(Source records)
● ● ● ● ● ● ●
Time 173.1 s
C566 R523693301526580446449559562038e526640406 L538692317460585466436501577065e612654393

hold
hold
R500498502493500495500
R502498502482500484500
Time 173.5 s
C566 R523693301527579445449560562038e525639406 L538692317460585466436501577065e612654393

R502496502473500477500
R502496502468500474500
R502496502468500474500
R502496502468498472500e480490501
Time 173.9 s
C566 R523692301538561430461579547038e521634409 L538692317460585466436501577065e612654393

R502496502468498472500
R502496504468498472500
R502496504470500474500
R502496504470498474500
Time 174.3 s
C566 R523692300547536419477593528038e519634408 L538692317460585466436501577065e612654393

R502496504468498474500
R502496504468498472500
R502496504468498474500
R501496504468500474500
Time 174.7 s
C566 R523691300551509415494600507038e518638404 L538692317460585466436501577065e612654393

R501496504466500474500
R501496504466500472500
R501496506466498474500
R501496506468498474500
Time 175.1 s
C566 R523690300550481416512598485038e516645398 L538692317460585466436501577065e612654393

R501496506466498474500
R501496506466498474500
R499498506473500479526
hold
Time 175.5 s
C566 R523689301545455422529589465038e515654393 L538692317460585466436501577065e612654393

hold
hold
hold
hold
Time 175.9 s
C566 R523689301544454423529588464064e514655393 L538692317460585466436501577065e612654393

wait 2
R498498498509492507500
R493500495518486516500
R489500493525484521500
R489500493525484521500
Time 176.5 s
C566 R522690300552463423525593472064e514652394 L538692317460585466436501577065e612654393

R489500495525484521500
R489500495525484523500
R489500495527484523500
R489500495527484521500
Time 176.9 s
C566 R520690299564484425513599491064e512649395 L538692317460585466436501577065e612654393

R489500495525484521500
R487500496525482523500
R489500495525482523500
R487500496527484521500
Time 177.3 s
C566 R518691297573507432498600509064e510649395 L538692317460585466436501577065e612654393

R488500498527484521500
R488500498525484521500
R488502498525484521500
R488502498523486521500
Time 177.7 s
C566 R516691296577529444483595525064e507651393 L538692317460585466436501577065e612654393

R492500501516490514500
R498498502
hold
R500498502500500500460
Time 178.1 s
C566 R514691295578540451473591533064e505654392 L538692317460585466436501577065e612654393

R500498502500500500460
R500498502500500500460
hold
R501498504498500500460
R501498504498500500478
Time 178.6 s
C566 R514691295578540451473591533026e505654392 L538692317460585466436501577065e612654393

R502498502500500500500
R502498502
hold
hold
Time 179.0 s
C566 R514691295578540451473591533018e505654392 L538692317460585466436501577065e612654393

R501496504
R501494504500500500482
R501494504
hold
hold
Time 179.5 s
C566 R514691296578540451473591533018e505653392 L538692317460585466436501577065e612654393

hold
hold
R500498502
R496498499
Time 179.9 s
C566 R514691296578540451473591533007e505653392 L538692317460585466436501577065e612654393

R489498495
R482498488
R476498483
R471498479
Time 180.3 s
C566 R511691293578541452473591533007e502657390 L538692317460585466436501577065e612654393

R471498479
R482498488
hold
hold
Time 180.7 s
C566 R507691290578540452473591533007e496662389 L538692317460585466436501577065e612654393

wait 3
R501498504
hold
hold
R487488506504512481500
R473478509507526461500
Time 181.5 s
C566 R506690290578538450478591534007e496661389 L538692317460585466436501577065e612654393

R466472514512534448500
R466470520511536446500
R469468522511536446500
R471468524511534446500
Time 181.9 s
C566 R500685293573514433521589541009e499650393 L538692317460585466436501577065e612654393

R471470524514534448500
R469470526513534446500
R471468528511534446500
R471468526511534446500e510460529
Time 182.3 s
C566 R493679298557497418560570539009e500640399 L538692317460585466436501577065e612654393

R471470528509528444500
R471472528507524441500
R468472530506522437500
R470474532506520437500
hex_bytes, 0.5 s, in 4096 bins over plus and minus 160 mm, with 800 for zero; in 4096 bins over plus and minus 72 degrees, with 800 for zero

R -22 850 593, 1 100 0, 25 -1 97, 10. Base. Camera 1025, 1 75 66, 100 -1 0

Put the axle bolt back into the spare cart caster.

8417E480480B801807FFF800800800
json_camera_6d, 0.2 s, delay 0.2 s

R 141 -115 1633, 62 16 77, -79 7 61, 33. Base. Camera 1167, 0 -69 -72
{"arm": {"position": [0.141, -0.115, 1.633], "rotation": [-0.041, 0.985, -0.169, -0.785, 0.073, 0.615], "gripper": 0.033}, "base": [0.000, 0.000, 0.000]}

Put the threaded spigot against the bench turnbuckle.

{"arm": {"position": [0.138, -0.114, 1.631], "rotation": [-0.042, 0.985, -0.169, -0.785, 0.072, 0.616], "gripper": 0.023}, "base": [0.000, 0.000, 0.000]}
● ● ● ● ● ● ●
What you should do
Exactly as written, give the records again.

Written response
Time 173.1 s
C566 R523693301526580446449559562038e526640406 L538692317460585466436501577065e612654393

hold
hold
R500498502493500495500
R502498502482500484500
Time 173.5 s
C566 R523693301527579445449560562038e525639406 L538692317460585466436501577065e612654393

R502496502473500477500
R502496502468500474500
R502496502468500474500
R502496502468498472500e480490501
Time 173.9 s
C566 R523692301538561430461579547038e521634409 L538692317460585466436501577065e612654393

R502496502468498472500
R502496504468498472500
R502496504470500474500
R502496504470498474500
Time 174.3 s
C566 R523692300547536419477593528038e519634408 L538692317460585466436501577065e612654393

R502496504468498474500
R502496504468498472500
R502496504468498474500
R501496504468500474500
Time 174.7 s
C566 R523691300551509415494600507038e518638404 L538692317460585466436501577065e612654393

R501496504466500474500
R501496504466500472500
R501496506466498474500
R501496506468498474500
Time 175.1 s
C566 R523690300550481416512598485038e516645398 L538692317460585466436501577065e612654393

R501496506466498474500
R501496506466498474500
R499498506473500479526
hold
Time 175.5 s
C566 R523689301545455422529589465038e515654393 L538692317460585466436501577065e612654393

hold
hold
hold
hold
Time 175.9 s
C566 R523689301544454423529588464064e514655393 L538692317460585466436501577065e612654393

wait 2
R498498498509492507500
R493500495518486516500
R489500493525484521500
R489500493525484521500
Time 176.5 s
C566 R522690300552463423525593472064e514652394 L538692317460585466436501577065e612654393

R489500495525484521500
R489500495525484523500
R489500495527484523500
R489500495527484521500
Time 176.9 s
C566 R520690299564484425513599491064e512649395 L538692317460585466436501577065e612654393

R489500495525484521500
R487500496525482523500
R489500495525482523500
R487500496527484521500
Time 177.3 s
C566 R518691297573507432498600509064e510649395 L538692317460585466436501577065e612654393

R488500498527484521500
R488500498525484521500
R488502498525484521500
R488502498523486521500
Time 177.7 s
C566 R516691296577529444483595525064e507651393 L538692317460585466436501577065e612654393

R492500501516490514500
R498498502
hold
R500498502500500500460
Time 178.1 s
C566 R514691295578540451473591533064e505654392 L538692317460585466436501577065e612654393

R500498502500500500460
R500498502500500500460
hold
R501498504498500500460
R501498504498500500478
Time 178.6 s
C566 R514691295578540451473591533026e505654392 L538692317460585466436501577065e612654393

R502498502500500500500
R502498502
hold
hold
Time 179.0 s
C566 R514691295578540451473591533018e505654392 L538692317460585466436501577065e612654393

R501496504
R501494504500500500482
R501494504
hold
hold
Time 179.5 s
C566 R514691296578540451473591533018e505653392 L538692317460585466436501577065e612654393

hold
hold
R500498502
R496498499
Time 179.9 s
C566 R514691296578540451473591533007e505653392 L538692317460585466436501577065e612654393

R489498495
R482498488
R476498483
R471498479
Time 180.3 s
C566 R511691293578541452473591533007e502657390 L538692317460585466436501577065e612654393

R471498479
R482498488
hold
hold
Time 180.7 s
C566 R507691290578540452473591533007e496662389 L538692317460585466436501577065e612654393

wait 3
R501498504
hold
hold
R487488506504512481500
R473478509507526461500
Time 181.5 s
C566 R506690290578538450478591534007e496661389 L538692317460585466436501577065e612654393

R466472514512534448500
R466470520511536446500
R469468522511536446500
R471468524511534446500
Time 181.9 s
C566 R500685293573514433521589541009e499650393 L538692317460585466436501577065e612654393

R471470524514534448500
R469470526513534446500
R471468528511534446500
R471468526511534446500e510460529
Time 182.3 s
C566 R493679298557497418560570539009e500640399 L538692317460585466436501577065e612654393

R471470528509528444500
R471472528507524441500
R468472530506522437500
R470474532506520437500
hex_bytes, 0.5 s, in 4096 bins over plus and minus 160 mm, with 800 for zero; in 4096 bins over plus and minus 72 degrees, with 800 for zero

R -22 850 593, 1 100 0, 25 -1 97, 10. Base. Camera 1025, 1 75 66, 100 -1 0

Put the axle bolt back into the spare cart caster.

8417E480480B801807FFF800800800
json_camera_6d, 0.2 s, delay 0.2 s

R 141 -115 1633, 62 16 77, -79 7 61, 33. Base. Camera 1167, 0 -69 -72
{"arm": {"position": [0.141, -0.115, 1.633], "rotation": [-0.041, 0.985, -0.169, -0.785, 0.073, 0.615], "gripper": 0.033}, "base": [0.000, 0.000, 0.000]}

Put the threaded spigot against the bench turnbuckle.

{"arm": {"position": [0.138, -0.114, 1.631], "rotation": [-0.042, 0.985, -0.169, -0.785, 0.072, 0.616], "gripper": 0.023}, "base": [0.000, 0.000, 0.000]}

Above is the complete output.